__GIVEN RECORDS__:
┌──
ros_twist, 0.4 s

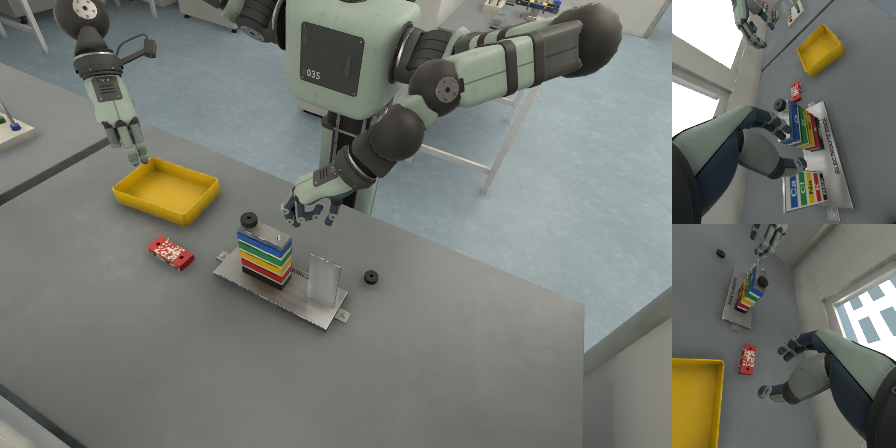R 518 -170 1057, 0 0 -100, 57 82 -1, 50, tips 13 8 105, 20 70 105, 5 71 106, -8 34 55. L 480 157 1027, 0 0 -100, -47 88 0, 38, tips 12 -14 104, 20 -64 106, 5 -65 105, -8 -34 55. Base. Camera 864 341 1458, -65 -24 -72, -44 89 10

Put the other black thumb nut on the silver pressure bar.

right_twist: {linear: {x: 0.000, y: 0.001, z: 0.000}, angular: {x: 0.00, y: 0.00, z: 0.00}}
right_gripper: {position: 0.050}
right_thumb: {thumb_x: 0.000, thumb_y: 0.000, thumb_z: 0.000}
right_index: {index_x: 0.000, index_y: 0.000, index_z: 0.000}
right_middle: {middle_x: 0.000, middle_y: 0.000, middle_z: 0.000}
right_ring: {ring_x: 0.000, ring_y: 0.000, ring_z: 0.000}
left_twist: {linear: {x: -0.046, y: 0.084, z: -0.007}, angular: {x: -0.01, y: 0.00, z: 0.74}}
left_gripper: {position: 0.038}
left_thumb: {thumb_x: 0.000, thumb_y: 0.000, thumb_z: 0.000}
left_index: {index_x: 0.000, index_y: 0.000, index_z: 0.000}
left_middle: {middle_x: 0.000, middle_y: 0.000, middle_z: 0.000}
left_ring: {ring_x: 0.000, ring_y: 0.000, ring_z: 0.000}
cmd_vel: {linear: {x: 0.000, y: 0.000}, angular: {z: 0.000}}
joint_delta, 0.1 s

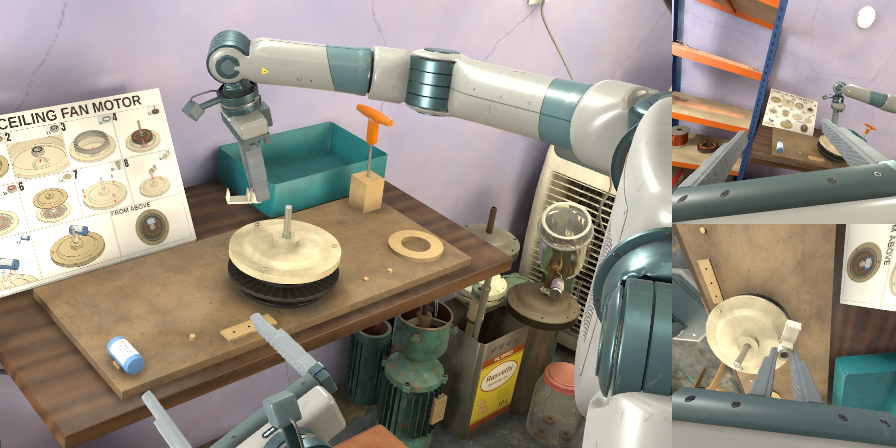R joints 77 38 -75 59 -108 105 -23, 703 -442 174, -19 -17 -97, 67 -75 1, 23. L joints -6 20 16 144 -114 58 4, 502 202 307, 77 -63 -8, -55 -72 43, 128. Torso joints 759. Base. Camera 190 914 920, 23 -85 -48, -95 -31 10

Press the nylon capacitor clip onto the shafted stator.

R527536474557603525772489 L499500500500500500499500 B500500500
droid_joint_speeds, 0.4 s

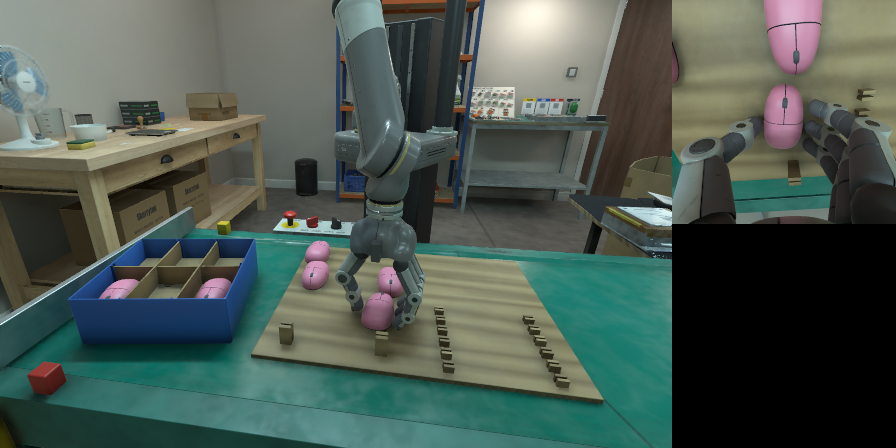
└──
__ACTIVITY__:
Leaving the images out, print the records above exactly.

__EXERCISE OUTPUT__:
ros_twist, 0.4 s

R 518 -170 1057, 0 0 -100, 57 82 -1, 50, tips 13 8 105, 20 70 105, 5 71 106, -8 34 55. L 480 157 1027, 0 0 -100, -47 88 0, 38, tips 12 -14 104, 20 -64 106, 5 -65 105, -8 -34 55. Base. Camera 864 341 1458, -65 -24 -72, -44 89 10

Put the other black thumb nut on the silver pressure bar.

right_twist: {linear: {x: 0.000, y: 0.001, z: 0.000}, angular: {x: 0.00, y: 0.00, z: 0.00}}
right_gripper: {position: 0.050}
right_thumb: {thumb_x: 0.000, thumb_y: 0.000, thumb_z: 0.000}
right_index: {index_x: 0.000, index_y: 0.000, index_z: 0.000}
right_middle: {middle_x: 0.000, middle_y: 0.000, middle_z: 0.000}
right_ring: {ring_x: 0.000, ring_y: 0.000, ring_z: 0.000}
left_twist: {linear: {x: -0.046, y: 0.084, z: -0.007}, angular: {x: -0.01, y: 0.00, z: 0.74}}
left_gripper: {position: 0.038}
left_thumb: {thumb_x: 0.000, thumb_y: 0.000, thumb_z: 0.000}
left_index: {index_x: 0.000, index_y: 0.000, index_z: 0.000}
left_middle: {middle_x: 0.000, middle_y: 0.000, middle_z: 0.000}
left_ring: {ring_x: 0.000, ring_y: 0.000, ring_z: 0.000}
cmd_vel: {linear: {x: 0.000, y: 0.000}, angular: {z: 0.000}}
joint_delta, 0.1 s

R joints 77 38 -75 59 -108 105 -23, 703 -442 174, -19 -17 -97, 67 -75 1, 23. L joints -6 20 16 144 -114 58 4, 502 202 307, 77 -63 -8, -55 -72 43, 128. Torso joints 759. Base. Camera 190 914 920, 23 -85 -48, -95 -31 10

Press the nylon capacitor clip onto the shafted stator.

R527536474557603525772489 L499500500500500500499500 B500500500
droid_joint_speeds, 0.4 s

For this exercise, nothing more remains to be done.